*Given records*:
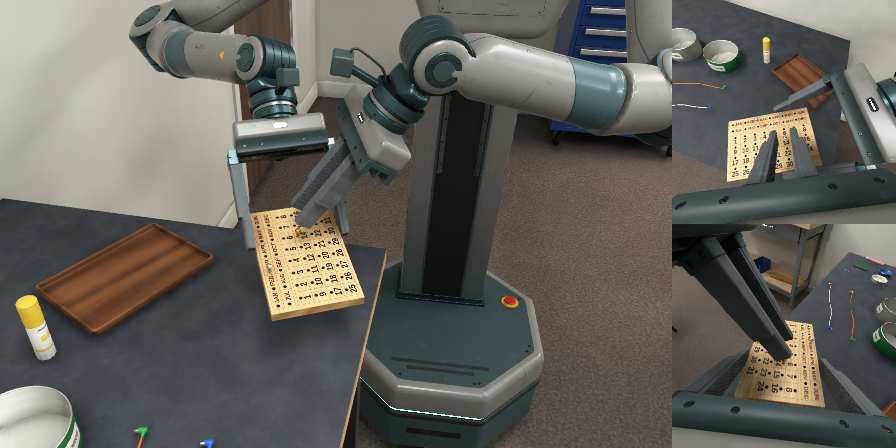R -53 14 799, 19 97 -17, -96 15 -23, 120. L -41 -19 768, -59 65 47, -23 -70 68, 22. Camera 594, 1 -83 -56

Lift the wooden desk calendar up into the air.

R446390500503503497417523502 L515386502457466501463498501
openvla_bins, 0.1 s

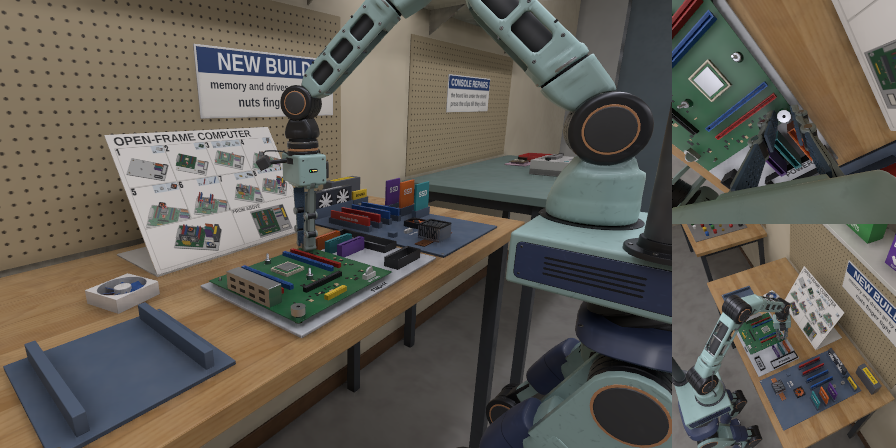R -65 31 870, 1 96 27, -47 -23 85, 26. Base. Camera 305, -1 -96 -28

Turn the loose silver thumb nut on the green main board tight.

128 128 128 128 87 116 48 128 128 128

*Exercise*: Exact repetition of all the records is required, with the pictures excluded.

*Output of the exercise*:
R -53 14 799, 19 97 -17, -96 15 -23, 120. L -41 -19 768, -59 65 47, -23 -70 68, 22. Camera 594, 1 -83 -56

Lift the wooden desk calendar up into the air.

R446390500503503497417523502 L515386502457466501463498501
openvla_bins, 0.1 s

R -65 31 870, 1 96 27, -47 -23 85, 26. Base. Camera 305, -1 -96 -28

Turn the loose silver thumb nut on the green main board tight.

128 128 128 128 87 116 48 128 128 128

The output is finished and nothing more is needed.